Closed tarzanboy76 closed 4 years ago
Current behaviour is to display the current query (as passed to TPBD) against the site, date, and titles returned from TPBD. We can't always add site/date/title to the query, because we can't assume those are set within Stash. If those fields are set, I recommend you disable the "scrape_with_filenames" flag to cause the query to include the date/site/title.

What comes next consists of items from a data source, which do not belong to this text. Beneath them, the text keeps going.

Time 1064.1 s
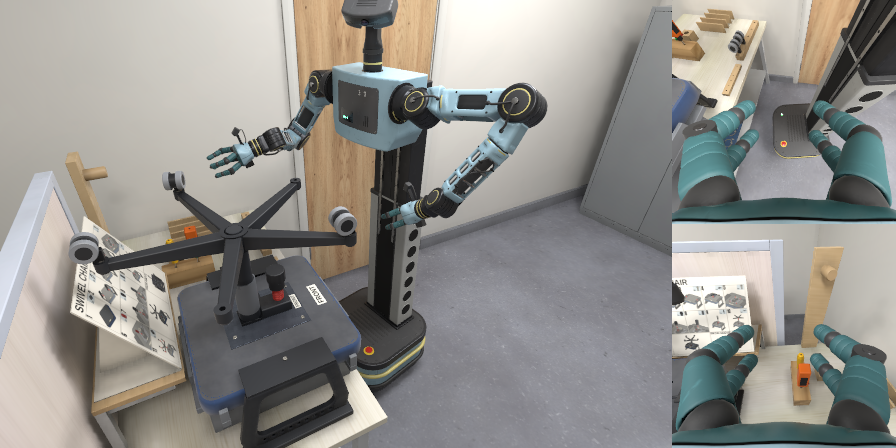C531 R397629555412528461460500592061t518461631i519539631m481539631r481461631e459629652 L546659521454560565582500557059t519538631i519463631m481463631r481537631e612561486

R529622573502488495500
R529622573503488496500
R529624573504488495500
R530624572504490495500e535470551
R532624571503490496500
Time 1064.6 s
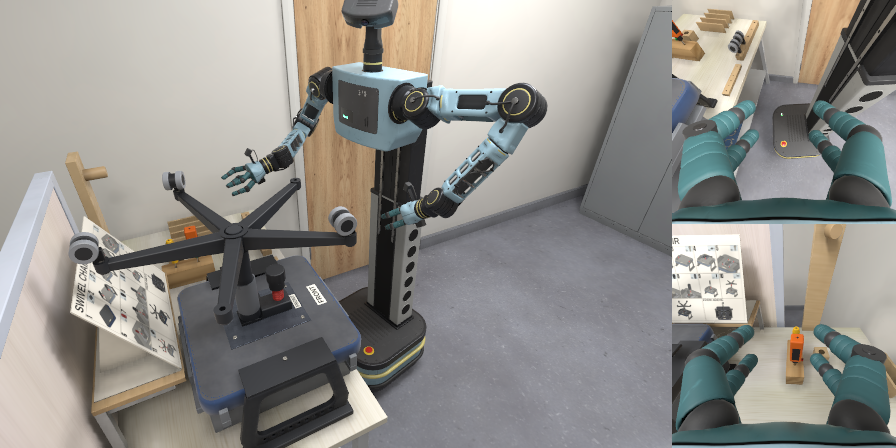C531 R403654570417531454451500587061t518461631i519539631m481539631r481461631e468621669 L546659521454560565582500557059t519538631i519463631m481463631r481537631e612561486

Alternatively, if you have scenes sorted into folders, try the "test" branch build, which supports the "dirs_in_query" flag to add parent folder names to the query.
Performers in the query (for non-filename scraping) and in the ambiguous results list is possible, but a bit more tricky. I hadn't seen a use case that needs it yet, but let me know if the above doesn't resolve your issue.

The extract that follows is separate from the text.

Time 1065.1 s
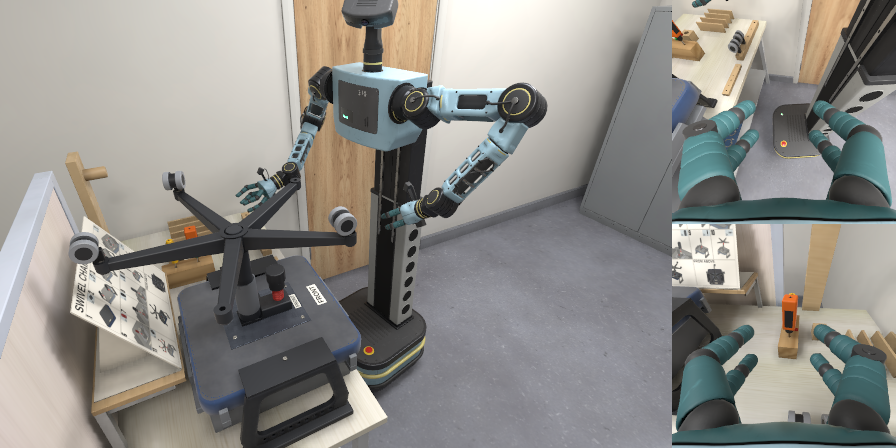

Most of my files have pretty good quality titles / studios / dates... I'm mostly scraping to confirm things, plus add descriptions and tags. So I did disable scrape_with_filenames. The problem is that searching by title when it is something generic like 'Hardcore' makes it difficult to know what entry was actually being searched... so when you get a response back from TPDB, I can't confirm which is the correct match.
I'm not a python coder, but I made the follow tweak on a local copy to help me;
if parse_with_filename:
try:
if re.search(r'^[A-Z]:\\', scene['path']): #If we have Windows-like paths
file_name = re.search(r'^[A-Z]:\\(.+\\)*(.+)\.(.+)$', scene['path']).group(2)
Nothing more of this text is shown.